A Corporate Cancer That Must Be Cut Out

By Richard Thayer

More than a quarter-century ago, in The New American Ideology, George Cabot Lodge wrote about "…the legitimacy of great institutions… about the ideas which once gave them authority but which now no longer do; about their justification and purpose, their structure and behavior…the distance between what they are and are becoming, and the myths and ideas which have justified them." Prominent among the institutions discussed by Mr. Lodge, for some time now a professor at Harvard University, were large, publicly held corporations. His discussion of corporate managers and directors is well worth reading.

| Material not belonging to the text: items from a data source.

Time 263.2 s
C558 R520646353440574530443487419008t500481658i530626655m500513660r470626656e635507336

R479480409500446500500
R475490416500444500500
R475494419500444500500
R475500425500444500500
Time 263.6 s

The governance of many public corporations is in disarray today and the consequences are grave. The sudden crash of hundreds of dotcom and high-tech companies two years ago did not happen mysteriously or by accident. Less evidently, perhaps, than the debacles at Global Crossing, Lucent, Qwest, WorldCom, AT&T and elsewhere, and surely less egregious than what occurred at Enron, the managers and directors of those companies and their allies in the accounting, securities and banking firms knew or should have known the truth about corporate assets, purchases, costs, revenues and profits. They had the professional and ethical responsibility to know the relevant facts and, according to their respective roles, provide truthful information to employees, investors and the public. Instead, too often, management withheld this information from shareowners, lenders and the public, disregarding the consequences of their actions for these stakeholders, but profiting personally from the information they denied others.

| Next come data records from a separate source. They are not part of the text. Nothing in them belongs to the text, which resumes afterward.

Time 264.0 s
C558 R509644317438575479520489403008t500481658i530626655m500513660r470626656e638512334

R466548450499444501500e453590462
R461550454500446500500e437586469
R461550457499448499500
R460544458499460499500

The stewardship responsibilities inherent in the positions of corporate managers and directors do not require mathematical and accounting brilliance; we are talking about maintaining factual balance sheets and adhering to standard accounting practices. This is not about managerial genius and once-in-a-lifetime leadership; it is about knowing what business your company is in, a basic principle of management, and directing human and other resources prudently and wisely to serve customers well and enhance shareowners' value. Managers need not be saints; what lenders, shareowners, employees, customers and the public ask and have a right to demand are integrity, honesty and fairness.

Too often senior managers of the companies named above, and others, have dishonestly and unfairly pocketed enormous salaries, bonuses, stock options, lavish severance payments, special retirement benefits, and more, while ordinary employees, kept in the dark about their companies' real sales, revenues and profits, have seen their jobs and their retirement savings dissolve before their eyes. Shareowners, meanwhile, uninformed and misguided by management, accountants and analysts, now look forward with dread to their next quarterly securities statement.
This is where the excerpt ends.